La donna e la donna come rappresentazione della natura, la natura è portatrice di un mistero che la razionalità umana, la conoscenza umana non può mai penetrare fino in fondo e da questo punto di vista il femminile, la donna, rappresenta perfettamente questo mistero, probabilmente di più del maschile; non che il maschile sia scrutabile fino in fondo, perché ogni uomo, nella sua completezza, ha un suo mistero ed è importante che ce l’abbia e che sappia anche mantenerlo, però, certamente la donna ce l’ha ontologicamente perché rappresenta più dell’uomo la natura, è più dell’uomo “natura”, è più identificata col corpo. L’uomo, questa è proprio una caratteristica del maschile, è sempre relativamente identificato col corpo. Questo anche spiega la guerra o il fatto che l’uomo sia sempre morto con una certa facilità, abbia messo a rischio la propria vita con facilità per gli altri, per la patria, per la famiglia, per quello che è, anche per gioco mentre la donna fa più fatica in questo, giustamente, perché il suo corpo è sacro perché è anche il corpo della natura.
Io penso che bisogna vedere cosa succede perché se questa è una rinuncia complessiva alla dimensione della maternità o se questa è un’astinenza dalla maternità biologica: credo che siano delle storie molto diverse in questa posizione che può sembrare univoca, credo che ci siano dei mondi e degli aspetti personali, delle storie personali molto differenti di volta in volta. E credo che forse sarebbe interessante, a me interessa quando incontro questa posizione di vedere come poi si articola, come viene declinata la vita personale dal punto di vista ecco proprio del dono di sé agli altri, perché credo che l’aspetto del dono agli altri è centrale nella vita di tutti: è la nostra vita, in un certo senso. Noi siamo, l’uomo è un essere relazionale che vive, cresce, si sviluppa, cambia nella relazione con gli altri che è dono, in gran parte, la parte più interessante, la parte più creativa; questa è anche una delle riscoperte dell’antropologia negli ultimi centocinquanta anni è il dono, non è il mercato, non è l’acquisto, è il dono, che è la parte più significativa. Allora bisogna vedere quando questo ritiro che può presentarsi come un ritiro dal rapporto donativo è effettivamente questo o è un ritiro dalla maternità biologica, quindi una forma diversa di una scelta che c’è sempre stata nella storia femminile.
Appunto le beate vergini sono solo una rappresentazione ma le donne che non facevano figli per ragioni diverse fanno parte proprio della storia del femminile, anche come archetipo. »

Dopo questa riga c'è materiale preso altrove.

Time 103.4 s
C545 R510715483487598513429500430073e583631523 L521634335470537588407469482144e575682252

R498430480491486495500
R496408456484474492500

PAREGGER: « Sono madri comunque… »

RISÉ: « Sono madri comunque… Diana, Artemide è vergine, è una beatissima vergine ma è anche la protettrice delle partorienti. Profondamente legata a tutto il mondo del dono, della creatività e così via. Quindi bisogna effettivamente vedere come si declina poi nella vita personale. Credo che sia molto importante anche per noi che guardiamo a questo fenomeno come psicanalisti, medici, narratori di storie a diverso titolo, fare bene attenzione a non cadere nella stereotipia, nel creare nuovi stereotipi e quindi anche nuovi stigmi nei confronti di queste donne ma seguirle e riconoscerle proprio nella loro specifica peculiarità di persone che hanno delle storie ogni volta diverse. »

PAREGGER: « Io l’ho trovato… molto importante perché nessuno ne parla. Perché è anche un po’ un tema quasi che non si riesce neanche a domandare all’altro: “perché non hai un figlio?” o anche perché è così complesso… “perché nella vita non hai un figlio?” e quindi… e nessuno ne parla, secondo me. Quindi è molto attuale adesso perché è diventato anche, secondo me, un po’ più difficile affrontare una maternità anche perché non si vede più così tanto che una donna che non ha figli è comunque materna, può essere comunque una madre, si vede molto meno oggi giorno e quindi che questo sia il tema trovo molto molto importante, penso. »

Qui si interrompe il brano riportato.